Could you try the following experiment?  Run Hypertable 0.9.2.2 (ideally on Hadoop 0.19.1) and set the following hypertable.cfg property:

Hypertable.Master.Gc.Interval=300M

Be sure this gets pushed to all of your nodes before starting the Hypertable processes.  This config change will have the effect of rolling back the change to correct the mis-interpretation of the Gc.Interval value.  Then run your load test and see if the problem goes away.  Knowing the outcome of this test will help out tremendously in isolating this problem.  In the meantime, I'll continue to try to re-create it on our end.
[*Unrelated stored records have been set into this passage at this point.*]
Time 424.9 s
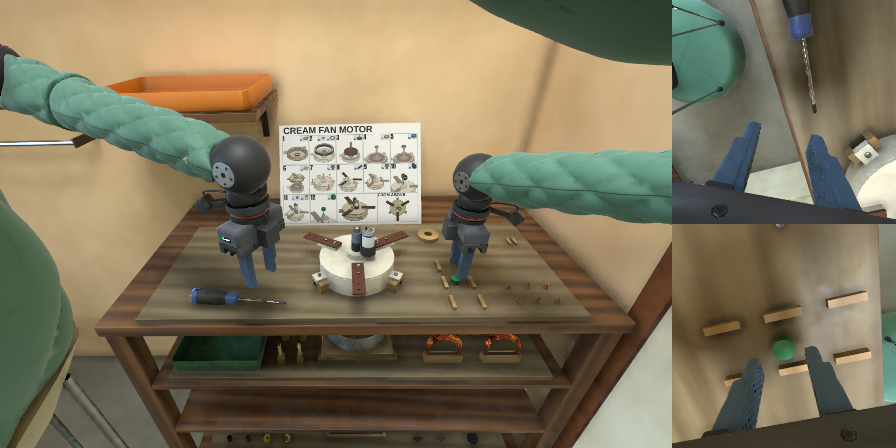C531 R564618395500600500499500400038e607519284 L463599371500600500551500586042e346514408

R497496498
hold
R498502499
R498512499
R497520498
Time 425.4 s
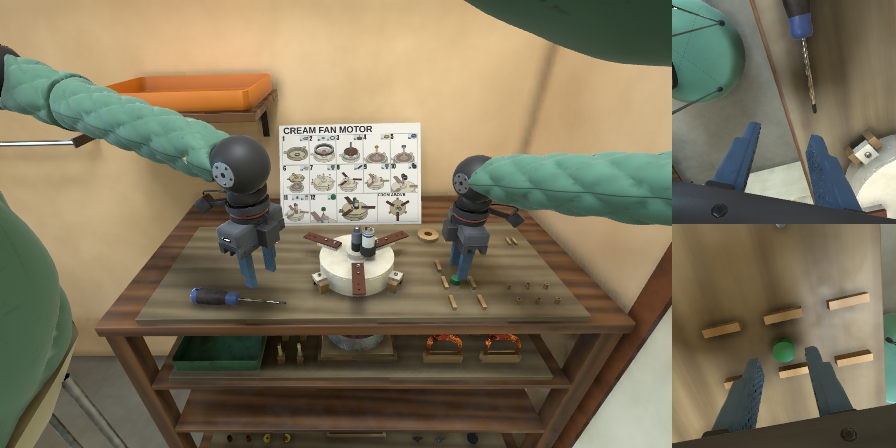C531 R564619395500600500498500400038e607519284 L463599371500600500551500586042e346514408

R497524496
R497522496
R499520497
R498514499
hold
One more thing, the problems of not being able to create the range_txn log as well as the thousands of files in the log/user directory were both fixed in the 0.9.2.2 release.  Thanks for all of your help!

- Doug

url81-1

unread,
Mar 16, 2009, 1:55:08 PM3/16/09
to Hypertable User
Doug,

This makes sense.

I'm running the import now, using the looping mechanism over small (<
5-200MB) load files, and it appears to be working!
I will let this (hopefully) finish, then I'll try loading a giant
single file (terabyte or so) and we'll see how it goes.

Assuming this works, should I try stopping/restarting once its
complete, or will that trigger the garbage collection?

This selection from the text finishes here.